Por Marina Silva*
O povo brasileiro
vê mais um escândalo de corrupção e já não sabe o que sente, se indignação ou
fastio. Muitos já não tem esperanças de que esse triste e repetitivo espetáculo
um dia termine.
Desta vez, as
informações divulgadas - a famosa pontinha do iceberg - nos dão uma visão
estarrecedora: algumas das instituições mais importantes do país e até partes
da sociedade estão permeadas por relações ilegais, dinheiro ilícito, tráfico de
influência e até sequestro e extorsão.
Nos comentários,
aqui e ali despontam expressões como "máfia" e "Cosa
Nostra", representando um poder criminoso oculto incrustado em parte da
própria estrutura do Estado e da sociedade.
É como se as
estantes da sala ostentassem livros e objetos de fina arte intactos apenas em
sua aparência, mas corroídos, desde as paredes, por traças e cupins.
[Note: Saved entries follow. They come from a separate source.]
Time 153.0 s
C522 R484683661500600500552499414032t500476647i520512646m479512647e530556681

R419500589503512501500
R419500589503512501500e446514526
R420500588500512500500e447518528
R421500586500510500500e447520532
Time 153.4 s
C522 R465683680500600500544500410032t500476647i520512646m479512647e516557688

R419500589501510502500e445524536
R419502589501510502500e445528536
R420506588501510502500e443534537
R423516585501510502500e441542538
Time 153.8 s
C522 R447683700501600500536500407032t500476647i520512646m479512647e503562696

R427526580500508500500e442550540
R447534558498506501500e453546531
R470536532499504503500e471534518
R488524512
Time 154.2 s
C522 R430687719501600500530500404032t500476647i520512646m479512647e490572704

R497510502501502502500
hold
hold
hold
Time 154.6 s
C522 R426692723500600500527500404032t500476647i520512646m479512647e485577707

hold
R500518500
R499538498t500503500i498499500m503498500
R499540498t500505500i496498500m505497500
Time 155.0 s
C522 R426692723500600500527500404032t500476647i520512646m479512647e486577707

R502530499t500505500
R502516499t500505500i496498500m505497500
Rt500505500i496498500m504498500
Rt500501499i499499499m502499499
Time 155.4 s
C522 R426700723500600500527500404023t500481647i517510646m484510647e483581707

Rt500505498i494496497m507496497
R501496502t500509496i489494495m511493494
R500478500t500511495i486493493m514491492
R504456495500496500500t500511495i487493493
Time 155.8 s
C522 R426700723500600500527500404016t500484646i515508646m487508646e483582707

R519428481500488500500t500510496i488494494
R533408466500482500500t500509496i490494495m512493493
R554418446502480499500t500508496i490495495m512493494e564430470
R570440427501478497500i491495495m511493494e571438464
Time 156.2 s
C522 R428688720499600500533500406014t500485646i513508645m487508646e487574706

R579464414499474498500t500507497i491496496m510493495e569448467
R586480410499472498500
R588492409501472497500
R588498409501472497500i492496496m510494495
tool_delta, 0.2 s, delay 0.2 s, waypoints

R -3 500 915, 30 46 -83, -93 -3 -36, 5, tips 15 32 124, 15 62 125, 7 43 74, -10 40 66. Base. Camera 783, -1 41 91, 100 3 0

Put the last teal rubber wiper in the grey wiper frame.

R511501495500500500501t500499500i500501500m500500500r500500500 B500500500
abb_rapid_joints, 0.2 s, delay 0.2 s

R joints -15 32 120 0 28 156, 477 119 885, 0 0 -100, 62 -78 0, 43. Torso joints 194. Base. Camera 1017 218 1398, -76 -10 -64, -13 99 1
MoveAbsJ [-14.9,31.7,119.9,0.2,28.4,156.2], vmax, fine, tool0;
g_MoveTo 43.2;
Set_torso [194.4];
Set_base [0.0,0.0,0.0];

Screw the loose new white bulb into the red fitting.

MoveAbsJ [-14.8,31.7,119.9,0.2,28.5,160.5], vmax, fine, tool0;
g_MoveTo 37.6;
O
Congresso, ministérios, governos estaduais, tribunais, polícia, empresas e até
parte da imprensa dão sinais de infiltração e contaminação.
A democracia
brasileira, que custou tanto esforço e sacrifício, é usada pelos operadores de
tais esquemas como verniz para manter as aparências. E o mais preocupante é que
o próprio processo de descoberta, investigação e punição do crime parece destinado
a administrar o mal em vez de erradicá-lo.
A Comissão
Parlamentar de Inquérito sobe ao palco para representar uma disputa política
que, num ano eleitoral, estende-se pelas metrópoles e pelo interior levantando
novas vestais e derrubando novos vilões, mas tudo rápido e passageiro, pois os
grandes partidos - da situação e da oposição - estão envolvidos e, no próximo
ano ou na próxima eleição, teremos outra montagem.
Velhos atores
paramentam-se para novos papéis, trocam de lugar - acusadores passam a ser
acusados - e acrescentam mais uma peça a seus currículos. Uma ópera-bufa, uma
comédia de terror.
Não podemos perder
as esperanças de que tudo isso resulte em avanços e aperfeiçoamento dos
processos, de que as instituições corrijam e, sobretudo, previnam os sistemas
de corrupção. Mas isso só será possível se pararmos de tratar a corrupção como
se fosse um problema do governo que está de plantão, e passarmos a tratá-la
como um problema a ser determinadamente enfrentado por todos os cidadãos e
cidadãs de nossa nação.
Foi assim que
reconquistamos nossa democracia e, em que pese aos muitos aprendizes de
feiticeiro, estabilizamos nossa economia, bem como diminuímos os índices
inaceitáveis de pobreza, que por si só constituíam a maior denúncia do modelo
concentrador e excludente de nossa economia.
É essa força da
sociedade que nos livra de criarmos uma geração inteira sob o signo da
conivência e da acomodação.
*Marina
Silva, acriana, ex-senadora, foi ministra do Meio Ambiente no governo
lula e candidata ao Planalto em 2010.